Conor Casey is Senior Fellow with Policy Exchange’s Judicial Power Project and Associate Professor of Public Law at the University of Surrey School of Law.
Yesterday the Supreme Court ruled that the Government’s Rwanda asylum plan is unlawful. The pressing question today is how the Government should respond to the judgment and whether any part of the Rwanda plan is salvageable. The answer is that changes can be made which would make it possible to remove asylum seekers to Rwanda and thus discourage further channel crossings.
The Rwanda plan, grounded in the Migration and Economic Development Partnership (“MEDP”) agreed between the UK and Rwandan governments, commits the UK to a policy of outsourcing asylum claims. What this means is that the UK proposes to treat Rwanda as a safe third country, to remove asylum claimants to its territory, and to allow Rwandan officials to process their claims and, where appropriate, offer protection to those with a well-founded fear of persecution in their place of origin.

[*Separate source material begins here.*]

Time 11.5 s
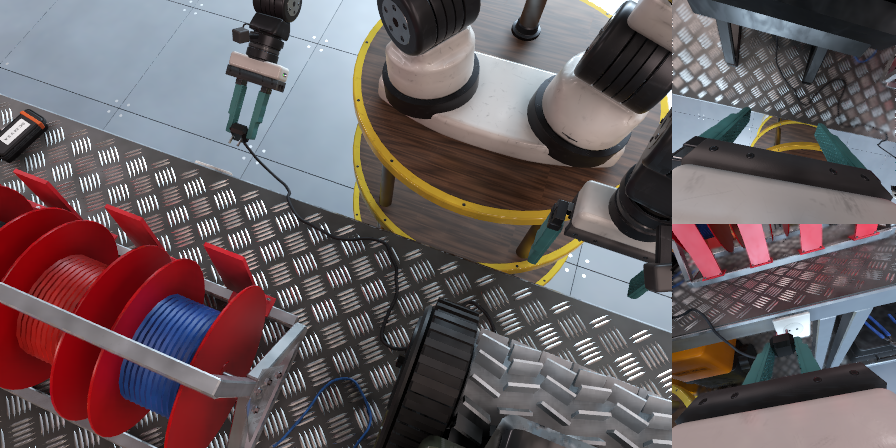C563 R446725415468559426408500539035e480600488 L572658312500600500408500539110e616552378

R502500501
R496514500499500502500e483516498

The Court’s judgment rejects the premise that Rwanda is a safe country, which means that it is, for the time being, unlawful to send asylum seekers to Rwanda. In reaching this conclusion, the Court leaned very heavily on evidence from the United Nations High Commission for Refugees (UNHCR) that Rwandan officials lack the competence, expertise, and independence from political interference to do their jobs properly.
The UNCHR had bitterly opposed the asylum plan from the start and its intervention in the litigation seems to have been critical. The Court was persuaded that there was a substantial risk that asylum seekers removed to Rwanda could have their claims mishandled and, consequently, might be deported to a country where they would be subject to inhumane and degrading treatment. This, the Court held, was contrary to the principle of non-refoulement that is protected via a range of statutory provisions, including the Human Rights Act 1998.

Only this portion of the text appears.